LightSquared's problems stem from a decision to use frequencies originally licensed for satellite communication for a terrestrial network. Because of the significantly higher power used for terrestrial communications, this results in interference with existing GPS signals on adjacent frequencies.
Earlier this year LightSquared's network was approved by the FCC, but that approval was conditional. Among the FCC's conditions was that LightSquared satisfy the NTIA that potential GPS problems were solved. The NTIA has conducted two rounds of testing, and so far LightSquared's network has failed both, meaning they have not met the FCC's conditions.
Apparently abandoning the hope of getting NTIA approval, LightSquared has now petitioned the FCC asking for unconditional approval on the grounds the GPS industry demands they pay for modifications to existing equipment. These modifications were designed at LightSquared's request, and are apparently the only solution they have been able to identify.
As they have done repeatedly over the last few months, LightSquared makes a number of misleading statements in their petition to the FCC which make it appear the GPS industry knew this problem was coming for years, but chose to manufacture equipment which doesn't work with LightSquared's signal. Specifically, they allege [full filing below]:
the commercial GPS industry is mistaken that LightSquared must bear the financial burden resulting from the failure of the commercial GPS industry, for almost a decade, to account for the deployment of LightSquared?s network in the design and manufacture of commercial GPS receivers.
In fact it was only this year that LightSquared was given approval to operate a terrestrial network on the scale they are now contemplating. A decade prior a very different plan was approved by the FCC which would have allowed them to operate ancillary (ATC) terrestrial towers for dual band satellite phones. These towers would have been used only to extend their signal to areas where satellite coverage was problematic.
In fact, when the FCC approved LightSquared's current plan earlier this year, it required a waiver because it doesn't conform to the regulations for ancillary transmissions on the satellite band. In their finding, the FCC wrote [full order below]:
we agree with AT&T, CTIA, the U.S. GPS Industry Council, and Verizon Wireless and disagree with LightSquared, Free Press, et al., and T-Mobile, and find that LightSquared?s wholesale customers cannot offer terrestrial-only service to their subscribers without violating LightSquared?s obligations under the rules. We turn now to whether to grant LightSquared a waiver of the integrated service rule.
Additionally, while the GPS industry certainly raised objections to LightSquared's plan, it is the NTIA, a government agency, whose approval was required by the FCC as a condition of that waiver:
ILightSquared may commence offering commercial service on its MSS L-band frequencies under the authority granted herein only upon the completion of the process for addressing interference concerns relating to GPS, as set forth in paragraphs 41-43 of this Order.
Those paragraphs say:
Commission staff will work with NTIA, LightSquared, and the GPS community, including appropriate Federal agencies, to establish a working group to fully study the potential for overload interference to GPS devices and to identify any measures necessary to prevent harmful interference to GPS. As a condition of granting this waiver, the process described below addressing the interference concerns regarding GPS must be completed to the Commission?s satisfaction before LightSquared commences offering commercial service pursuant to this waiver on its L-band MSS frequencies.
The process will be complete once the Commission, after consultation with NTIA, concludes that the harmful interference concerns have been resolved and sends a letter to LightSquared stating that the process is complete.
In short, the FCC has no obligation to approve LightSquared's plan at all. They are granting an exception to the rules, and therefore have a great deal of latitude in setting the conditions for approval.

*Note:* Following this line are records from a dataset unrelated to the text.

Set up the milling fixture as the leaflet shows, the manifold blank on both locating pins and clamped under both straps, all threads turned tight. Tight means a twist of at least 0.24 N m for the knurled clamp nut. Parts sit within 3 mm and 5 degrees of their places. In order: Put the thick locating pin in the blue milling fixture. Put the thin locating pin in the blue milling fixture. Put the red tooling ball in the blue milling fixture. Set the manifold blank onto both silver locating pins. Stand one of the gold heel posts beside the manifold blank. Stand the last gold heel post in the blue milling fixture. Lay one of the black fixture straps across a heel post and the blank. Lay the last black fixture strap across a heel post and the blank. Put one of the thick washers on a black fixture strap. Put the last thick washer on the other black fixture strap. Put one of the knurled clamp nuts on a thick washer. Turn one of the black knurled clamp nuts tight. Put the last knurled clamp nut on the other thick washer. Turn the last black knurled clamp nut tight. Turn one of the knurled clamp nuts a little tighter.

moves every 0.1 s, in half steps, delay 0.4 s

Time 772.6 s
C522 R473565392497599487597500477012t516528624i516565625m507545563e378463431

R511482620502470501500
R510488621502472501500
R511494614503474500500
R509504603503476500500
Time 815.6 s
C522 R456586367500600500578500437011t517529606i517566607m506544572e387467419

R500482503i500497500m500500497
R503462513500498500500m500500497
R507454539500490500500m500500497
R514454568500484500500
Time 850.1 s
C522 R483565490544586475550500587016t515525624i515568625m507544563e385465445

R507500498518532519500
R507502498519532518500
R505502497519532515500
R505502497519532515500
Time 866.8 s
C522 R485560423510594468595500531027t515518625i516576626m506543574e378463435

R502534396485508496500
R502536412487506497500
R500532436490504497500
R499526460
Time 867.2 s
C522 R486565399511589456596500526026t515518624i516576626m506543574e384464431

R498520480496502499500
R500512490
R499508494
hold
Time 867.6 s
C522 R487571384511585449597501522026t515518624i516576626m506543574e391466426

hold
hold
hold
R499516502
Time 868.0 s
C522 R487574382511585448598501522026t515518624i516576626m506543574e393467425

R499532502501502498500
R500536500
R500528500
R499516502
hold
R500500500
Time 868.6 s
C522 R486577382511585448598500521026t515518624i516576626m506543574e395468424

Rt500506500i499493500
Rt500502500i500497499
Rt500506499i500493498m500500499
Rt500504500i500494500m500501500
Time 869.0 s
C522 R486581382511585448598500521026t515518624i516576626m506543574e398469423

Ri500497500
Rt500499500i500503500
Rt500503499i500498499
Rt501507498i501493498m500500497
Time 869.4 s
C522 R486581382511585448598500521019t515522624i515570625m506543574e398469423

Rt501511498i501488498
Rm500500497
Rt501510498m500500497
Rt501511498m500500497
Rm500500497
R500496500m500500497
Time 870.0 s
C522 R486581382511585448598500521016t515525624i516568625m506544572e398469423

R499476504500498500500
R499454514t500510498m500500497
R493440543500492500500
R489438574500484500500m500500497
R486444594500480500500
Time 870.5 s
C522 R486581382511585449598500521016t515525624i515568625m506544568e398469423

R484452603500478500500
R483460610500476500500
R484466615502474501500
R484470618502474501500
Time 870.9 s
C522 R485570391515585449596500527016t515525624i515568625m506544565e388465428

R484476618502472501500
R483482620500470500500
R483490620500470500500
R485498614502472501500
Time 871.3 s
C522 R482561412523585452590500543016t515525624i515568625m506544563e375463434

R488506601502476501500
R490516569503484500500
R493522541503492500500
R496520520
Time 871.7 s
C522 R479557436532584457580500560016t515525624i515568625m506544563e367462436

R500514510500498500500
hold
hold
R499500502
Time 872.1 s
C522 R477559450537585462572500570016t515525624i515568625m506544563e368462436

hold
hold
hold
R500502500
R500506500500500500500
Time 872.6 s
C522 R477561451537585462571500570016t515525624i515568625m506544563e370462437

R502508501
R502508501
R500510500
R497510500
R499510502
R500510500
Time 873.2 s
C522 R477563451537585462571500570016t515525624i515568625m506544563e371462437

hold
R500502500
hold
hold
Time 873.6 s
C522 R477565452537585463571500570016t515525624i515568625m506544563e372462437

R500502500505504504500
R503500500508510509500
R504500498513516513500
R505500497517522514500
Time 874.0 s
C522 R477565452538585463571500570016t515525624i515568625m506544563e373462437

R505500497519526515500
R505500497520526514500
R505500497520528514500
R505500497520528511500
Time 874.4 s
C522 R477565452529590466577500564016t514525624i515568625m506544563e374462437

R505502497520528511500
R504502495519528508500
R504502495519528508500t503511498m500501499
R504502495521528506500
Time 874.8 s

From a practical point of view. It doesn't really matter whether the GPS industry is at fault, or whether users of GPS units which are incompatible with LightSquared's network are entitled to protection under the law. A network which interferes with the GPS units used in aviation, agriculture, GIS, and many other applications simply isn't going to be allowed to operate.
Perhaps the most frustrating part of this whole mess is that the basic reason for the FCC's conditional approval is sound. There seems to be no question the US needs more mobile competition, and a national wholesale network with 4G service would enable that in a unique way.
In many ways it would level the playing field by making it possible for regional carriers to offer service comparable to giants like AT&T and Verizon. At the same time, if that competition comes at the expense of working GPS, is it really worth the cost?